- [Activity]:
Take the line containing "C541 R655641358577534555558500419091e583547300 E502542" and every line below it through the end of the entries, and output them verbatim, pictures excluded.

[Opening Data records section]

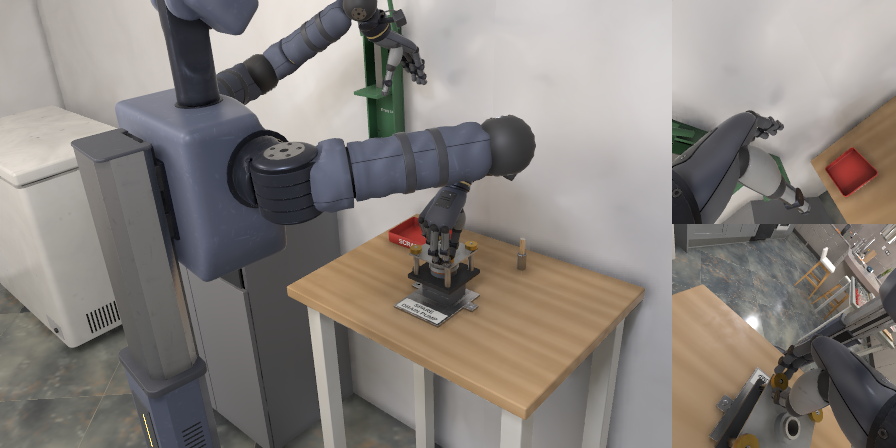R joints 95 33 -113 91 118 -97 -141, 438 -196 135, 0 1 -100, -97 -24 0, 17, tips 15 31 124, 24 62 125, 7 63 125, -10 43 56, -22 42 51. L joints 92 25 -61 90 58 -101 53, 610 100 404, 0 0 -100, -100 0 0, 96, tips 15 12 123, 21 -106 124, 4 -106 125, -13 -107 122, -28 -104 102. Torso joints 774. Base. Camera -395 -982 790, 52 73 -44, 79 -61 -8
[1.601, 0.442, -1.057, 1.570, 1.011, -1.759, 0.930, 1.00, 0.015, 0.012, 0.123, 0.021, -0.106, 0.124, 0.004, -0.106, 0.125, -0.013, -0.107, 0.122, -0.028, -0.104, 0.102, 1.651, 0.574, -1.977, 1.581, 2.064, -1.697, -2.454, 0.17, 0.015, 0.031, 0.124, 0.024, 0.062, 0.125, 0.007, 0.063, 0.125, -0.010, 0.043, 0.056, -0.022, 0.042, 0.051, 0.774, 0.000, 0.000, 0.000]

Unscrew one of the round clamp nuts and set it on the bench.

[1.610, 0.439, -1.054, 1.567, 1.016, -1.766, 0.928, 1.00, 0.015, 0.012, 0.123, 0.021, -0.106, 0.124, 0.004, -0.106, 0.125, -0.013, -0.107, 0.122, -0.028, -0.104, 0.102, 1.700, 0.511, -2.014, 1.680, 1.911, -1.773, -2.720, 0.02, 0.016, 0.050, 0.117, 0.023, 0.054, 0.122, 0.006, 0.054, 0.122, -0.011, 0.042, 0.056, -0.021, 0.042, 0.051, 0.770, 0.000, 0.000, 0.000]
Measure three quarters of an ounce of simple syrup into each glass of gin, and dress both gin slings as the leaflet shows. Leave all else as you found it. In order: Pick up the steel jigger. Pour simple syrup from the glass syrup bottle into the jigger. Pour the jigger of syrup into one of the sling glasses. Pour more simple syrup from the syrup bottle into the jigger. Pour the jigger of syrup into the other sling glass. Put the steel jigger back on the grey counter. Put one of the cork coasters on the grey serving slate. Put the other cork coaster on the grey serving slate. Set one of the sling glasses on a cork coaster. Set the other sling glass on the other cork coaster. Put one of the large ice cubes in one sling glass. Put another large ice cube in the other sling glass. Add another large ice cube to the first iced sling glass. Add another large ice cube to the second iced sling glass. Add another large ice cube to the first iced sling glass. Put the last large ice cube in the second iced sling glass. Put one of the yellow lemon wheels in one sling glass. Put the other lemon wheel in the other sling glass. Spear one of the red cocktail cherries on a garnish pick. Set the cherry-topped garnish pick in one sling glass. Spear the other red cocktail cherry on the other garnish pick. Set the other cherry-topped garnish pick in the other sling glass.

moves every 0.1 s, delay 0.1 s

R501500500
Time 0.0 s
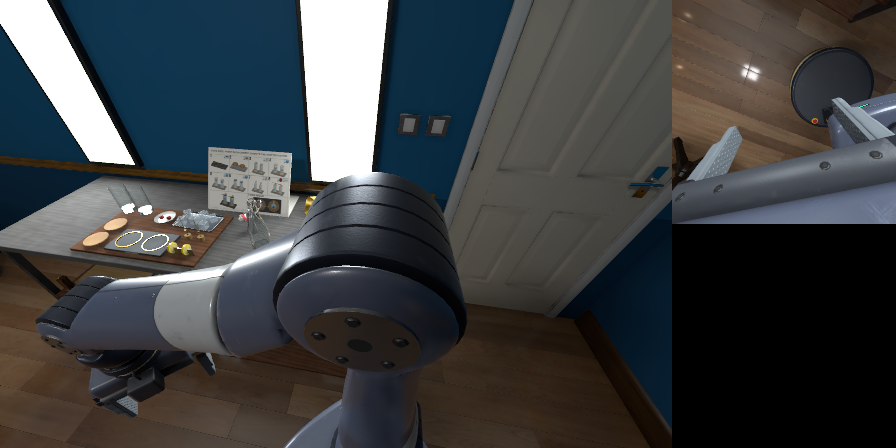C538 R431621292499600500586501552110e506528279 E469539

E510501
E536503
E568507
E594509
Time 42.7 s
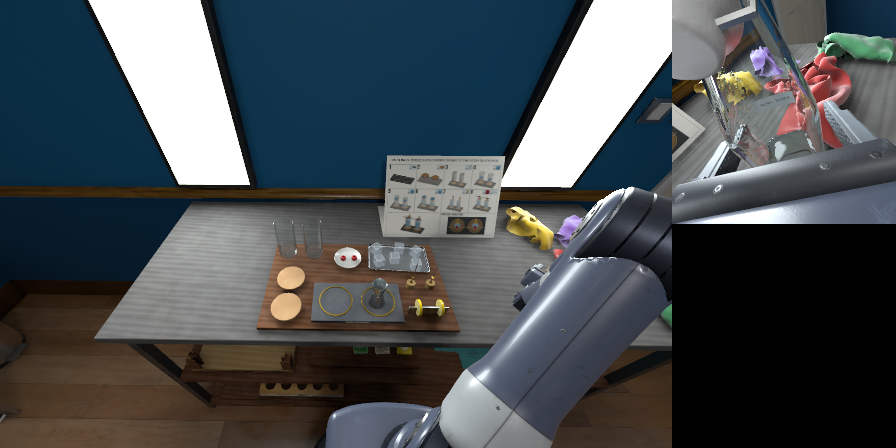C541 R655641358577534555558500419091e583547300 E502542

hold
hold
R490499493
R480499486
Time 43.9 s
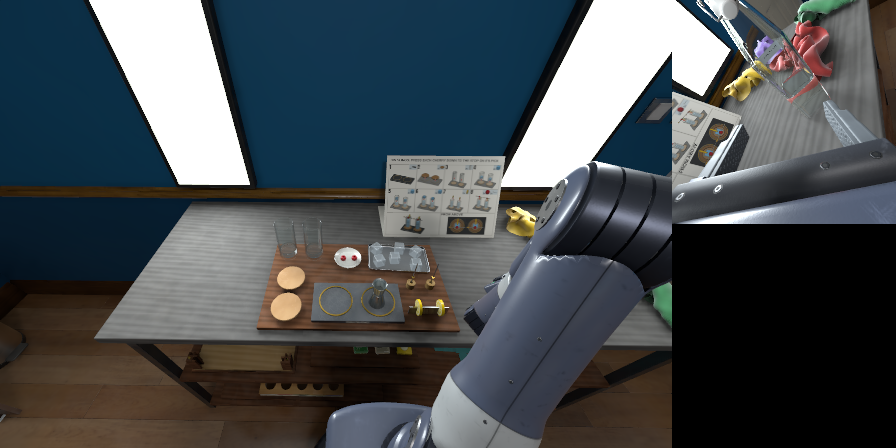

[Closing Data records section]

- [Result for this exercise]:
C541 R655641358577534555558500419091e583547300 E502542

hold
hold
R490499493
R480499486
Time 43.9 s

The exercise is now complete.